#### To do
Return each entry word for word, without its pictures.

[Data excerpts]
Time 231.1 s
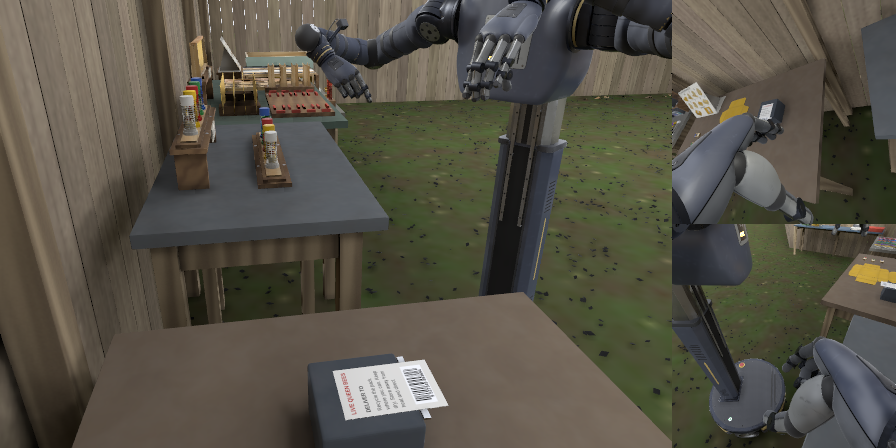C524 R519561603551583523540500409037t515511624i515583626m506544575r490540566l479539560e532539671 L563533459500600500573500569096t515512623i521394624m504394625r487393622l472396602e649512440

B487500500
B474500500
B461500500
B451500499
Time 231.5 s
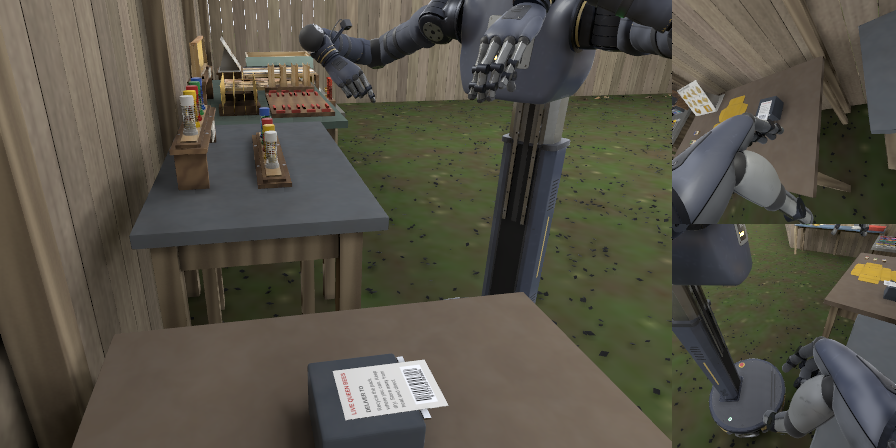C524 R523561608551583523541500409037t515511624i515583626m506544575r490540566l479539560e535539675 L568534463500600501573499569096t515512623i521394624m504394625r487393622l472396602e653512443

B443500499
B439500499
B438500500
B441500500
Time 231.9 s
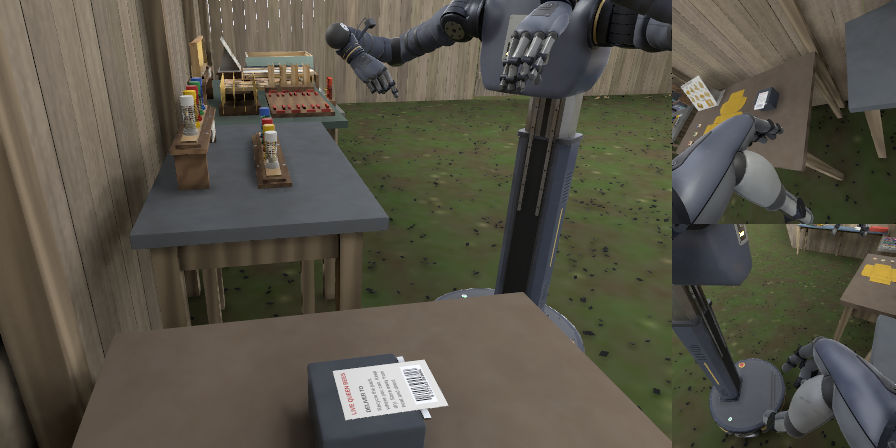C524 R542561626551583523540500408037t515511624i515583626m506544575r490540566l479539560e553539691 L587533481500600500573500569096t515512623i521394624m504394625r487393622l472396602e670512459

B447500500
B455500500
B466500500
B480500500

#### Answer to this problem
Time 231.1 s
C524 R519561603551583523540500409037t515511624i515583626m506544575r490540566l479539560e532539671 L563533459500600500573500569096t515512623i521394624m504394625r487393622l472396602e649512440

B487500500
B474500500
B461500500
B451500499
Time 231.5 s
C524 R523561608551583523541500409037t515511624i515583626m506544575r490540566l479539560e535539675 L568534463500600501573499569096t515512623i521394624m504394625r487393622l472396602e653512443

B443500499
B439500499
B438500500
B441500500
Time 231.9 s
C524 R542561626551583523540500408037t515511624i515583626m506544575r490540566l479539560e553539691 L587533481500600500573500569096t515512623i521394624m504394625r487393622l472396602e670512459

B447500500
B455500500
B466500500
B480500500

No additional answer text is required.